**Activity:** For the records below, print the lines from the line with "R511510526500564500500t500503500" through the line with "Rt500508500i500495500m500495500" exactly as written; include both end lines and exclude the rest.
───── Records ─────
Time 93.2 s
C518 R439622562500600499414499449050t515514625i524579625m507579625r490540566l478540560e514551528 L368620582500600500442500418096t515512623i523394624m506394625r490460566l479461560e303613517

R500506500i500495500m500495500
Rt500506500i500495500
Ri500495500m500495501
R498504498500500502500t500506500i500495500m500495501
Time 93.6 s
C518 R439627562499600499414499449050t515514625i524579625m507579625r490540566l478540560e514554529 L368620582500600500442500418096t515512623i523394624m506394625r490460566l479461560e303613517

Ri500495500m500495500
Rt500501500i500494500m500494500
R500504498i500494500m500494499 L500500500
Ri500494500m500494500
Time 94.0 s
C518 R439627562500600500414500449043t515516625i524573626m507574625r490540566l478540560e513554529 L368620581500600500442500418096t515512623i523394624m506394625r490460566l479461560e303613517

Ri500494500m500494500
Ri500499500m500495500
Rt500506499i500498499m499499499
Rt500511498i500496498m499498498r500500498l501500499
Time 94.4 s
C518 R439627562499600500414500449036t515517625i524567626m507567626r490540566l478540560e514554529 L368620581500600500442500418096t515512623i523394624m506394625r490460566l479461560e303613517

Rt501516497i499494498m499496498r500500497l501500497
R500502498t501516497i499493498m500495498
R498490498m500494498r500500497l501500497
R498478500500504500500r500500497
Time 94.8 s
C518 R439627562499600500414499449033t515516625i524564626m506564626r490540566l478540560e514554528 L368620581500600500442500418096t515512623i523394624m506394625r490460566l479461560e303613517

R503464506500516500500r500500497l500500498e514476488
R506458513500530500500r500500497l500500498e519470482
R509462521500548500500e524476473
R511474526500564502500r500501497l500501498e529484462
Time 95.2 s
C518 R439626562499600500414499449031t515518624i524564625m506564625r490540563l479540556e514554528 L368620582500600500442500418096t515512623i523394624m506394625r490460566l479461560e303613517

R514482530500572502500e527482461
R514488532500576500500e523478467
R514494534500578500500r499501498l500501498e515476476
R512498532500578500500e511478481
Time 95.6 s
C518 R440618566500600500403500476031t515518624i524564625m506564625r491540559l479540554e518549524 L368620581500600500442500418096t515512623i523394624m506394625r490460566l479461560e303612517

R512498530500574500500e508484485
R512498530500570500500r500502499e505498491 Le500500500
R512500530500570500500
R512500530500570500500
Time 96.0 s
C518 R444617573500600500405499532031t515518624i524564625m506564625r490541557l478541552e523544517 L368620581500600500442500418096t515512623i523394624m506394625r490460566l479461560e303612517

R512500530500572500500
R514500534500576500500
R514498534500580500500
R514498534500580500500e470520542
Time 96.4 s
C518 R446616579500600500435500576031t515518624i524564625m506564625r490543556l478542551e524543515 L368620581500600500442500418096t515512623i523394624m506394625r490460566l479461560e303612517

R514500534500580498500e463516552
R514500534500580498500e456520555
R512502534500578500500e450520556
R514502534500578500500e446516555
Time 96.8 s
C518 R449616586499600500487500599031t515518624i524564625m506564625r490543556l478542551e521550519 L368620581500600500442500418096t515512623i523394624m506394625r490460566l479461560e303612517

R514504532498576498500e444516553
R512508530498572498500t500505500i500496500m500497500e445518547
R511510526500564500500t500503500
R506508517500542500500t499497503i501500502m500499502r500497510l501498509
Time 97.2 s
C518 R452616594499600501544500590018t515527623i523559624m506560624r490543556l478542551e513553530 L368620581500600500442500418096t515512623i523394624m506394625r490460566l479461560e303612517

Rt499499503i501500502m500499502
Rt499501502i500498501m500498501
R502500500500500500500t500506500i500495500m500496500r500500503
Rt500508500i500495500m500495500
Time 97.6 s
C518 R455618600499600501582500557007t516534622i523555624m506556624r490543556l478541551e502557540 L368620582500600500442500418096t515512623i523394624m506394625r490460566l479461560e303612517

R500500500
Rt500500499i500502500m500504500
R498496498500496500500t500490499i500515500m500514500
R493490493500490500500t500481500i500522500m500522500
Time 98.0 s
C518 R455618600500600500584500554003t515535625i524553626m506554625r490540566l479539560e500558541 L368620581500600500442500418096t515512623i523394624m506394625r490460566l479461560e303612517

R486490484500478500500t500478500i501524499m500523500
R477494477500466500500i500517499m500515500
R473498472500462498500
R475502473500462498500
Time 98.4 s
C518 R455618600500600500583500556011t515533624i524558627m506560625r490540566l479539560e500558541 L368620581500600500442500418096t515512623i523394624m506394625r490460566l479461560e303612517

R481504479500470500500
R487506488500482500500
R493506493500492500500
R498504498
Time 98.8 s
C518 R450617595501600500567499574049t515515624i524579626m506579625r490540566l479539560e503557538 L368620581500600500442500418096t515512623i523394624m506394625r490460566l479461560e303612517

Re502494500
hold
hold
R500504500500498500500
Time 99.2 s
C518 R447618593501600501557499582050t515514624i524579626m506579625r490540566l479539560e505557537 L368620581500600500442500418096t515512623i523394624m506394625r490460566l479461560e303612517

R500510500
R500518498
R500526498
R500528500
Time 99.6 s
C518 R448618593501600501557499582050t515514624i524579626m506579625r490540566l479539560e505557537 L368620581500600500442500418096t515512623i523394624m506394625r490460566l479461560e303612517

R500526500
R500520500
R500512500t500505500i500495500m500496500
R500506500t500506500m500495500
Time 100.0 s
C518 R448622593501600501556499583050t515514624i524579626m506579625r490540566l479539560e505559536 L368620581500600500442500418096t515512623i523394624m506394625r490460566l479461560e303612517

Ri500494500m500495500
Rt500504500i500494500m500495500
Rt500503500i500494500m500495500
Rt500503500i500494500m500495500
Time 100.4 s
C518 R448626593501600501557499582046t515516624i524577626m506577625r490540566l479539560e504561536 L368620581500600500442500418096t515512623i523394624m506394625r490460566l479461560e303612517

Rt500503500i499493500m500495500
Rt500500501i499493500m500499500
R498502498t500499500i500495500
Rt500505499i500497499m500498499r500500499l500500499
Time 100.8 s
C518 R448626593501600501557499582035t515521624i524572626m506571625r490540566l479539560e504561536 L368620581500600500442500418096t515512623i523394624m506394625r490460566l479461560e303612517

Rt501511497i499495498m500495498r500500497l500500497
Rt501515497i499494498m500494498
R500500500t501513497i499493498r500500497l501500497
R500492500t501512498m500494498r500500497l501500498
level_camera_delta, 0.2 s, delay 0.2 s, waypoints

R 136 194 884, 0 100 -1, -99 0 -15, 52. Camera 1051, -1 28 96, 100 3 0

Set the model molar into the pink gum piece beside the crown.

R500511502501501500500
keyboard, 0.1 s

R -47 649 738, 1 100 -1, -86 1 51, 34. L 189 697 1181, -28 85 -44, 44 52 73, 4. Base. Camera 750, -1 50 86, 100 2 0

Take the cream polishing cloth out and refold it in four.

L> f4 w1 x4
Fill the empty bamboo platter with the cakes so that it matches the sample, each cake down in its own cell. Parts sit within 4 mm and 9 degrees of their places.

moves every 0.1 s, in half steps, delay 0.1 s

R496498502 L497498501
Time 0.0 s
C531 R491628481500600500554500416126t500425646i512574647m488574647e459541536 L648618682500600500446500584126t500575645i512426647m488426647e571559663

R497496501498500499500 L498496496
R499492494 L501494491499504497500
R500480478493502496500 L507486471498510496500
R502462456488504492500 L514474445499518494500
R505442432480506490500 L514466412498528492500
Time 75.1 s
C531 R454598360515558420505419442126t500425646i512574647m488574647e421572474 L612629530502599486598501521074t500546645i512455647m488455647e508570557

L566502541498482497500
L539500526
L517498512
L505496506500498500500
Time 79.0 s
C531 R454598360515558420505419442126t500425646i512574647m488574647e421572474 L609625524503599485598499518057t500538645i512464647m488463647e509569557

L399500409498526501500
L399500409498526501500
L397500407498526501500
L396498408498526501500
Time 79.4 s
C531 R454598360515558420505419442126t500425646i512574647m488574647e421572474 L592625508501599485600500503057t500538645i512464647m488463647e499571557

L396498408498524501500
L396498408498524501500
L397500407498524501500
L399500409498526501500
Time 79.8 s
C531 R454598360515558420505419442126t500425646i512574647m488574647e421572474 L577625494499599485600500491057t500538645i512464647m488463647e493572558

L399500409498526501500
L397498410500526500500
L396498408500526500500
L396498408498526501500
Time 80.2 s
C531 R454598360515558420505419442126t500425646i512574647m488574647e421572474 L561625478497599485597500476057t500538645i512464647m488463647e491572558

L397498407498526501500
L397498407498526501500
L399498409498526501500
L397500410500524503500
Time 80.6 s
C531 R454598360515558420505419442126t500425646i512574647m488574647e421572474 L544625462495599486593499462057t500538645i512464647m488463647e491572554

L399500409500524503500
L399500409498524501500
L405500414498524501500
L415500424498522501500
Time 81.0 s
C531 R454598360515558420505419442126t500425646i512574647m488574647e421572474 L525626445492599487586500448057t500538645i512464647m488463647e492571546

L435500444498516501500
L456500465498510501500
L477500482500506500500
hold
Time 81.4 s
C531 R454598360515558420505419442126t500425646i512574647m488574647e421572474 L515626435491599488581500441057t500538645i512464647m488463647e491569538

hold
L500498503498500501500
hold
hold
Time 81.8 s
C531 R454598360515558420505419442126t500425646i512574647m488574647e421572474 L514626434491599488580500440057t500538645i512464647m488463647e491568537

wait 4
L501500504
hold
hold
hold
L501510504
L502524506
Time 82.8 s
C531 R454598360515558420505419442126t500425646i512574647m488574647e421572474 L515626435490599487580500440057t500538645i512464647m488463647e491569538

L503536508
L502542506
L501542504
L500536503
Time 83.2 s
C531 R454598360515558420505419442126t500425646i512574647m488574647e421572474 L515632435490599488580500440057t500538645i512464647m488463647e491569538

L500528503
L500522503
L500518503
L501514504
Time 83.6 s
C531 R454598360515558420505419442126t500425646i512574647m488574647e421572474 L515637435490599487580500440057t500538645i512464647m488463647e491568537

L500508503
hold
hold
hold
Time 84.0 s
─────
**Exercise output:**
R511510526500564500500t500503500
R506508517500542500500t499497503i501500502m500499502r500497510l501498509
Time 97.2 s
C518 R452616594499600501544500590018t515527623i523559624m506560624r490543556l478542551e513553530 L368620581500600500442500418096t515512623i523394624m506394625r490460566l479461560e303612517

Rt499499503i501500502m500499502
Rt499501502i500498501m500498501
R502500500500500500500t500506500i500495500m500496500r500500503
Rt500508500i500495500m500495500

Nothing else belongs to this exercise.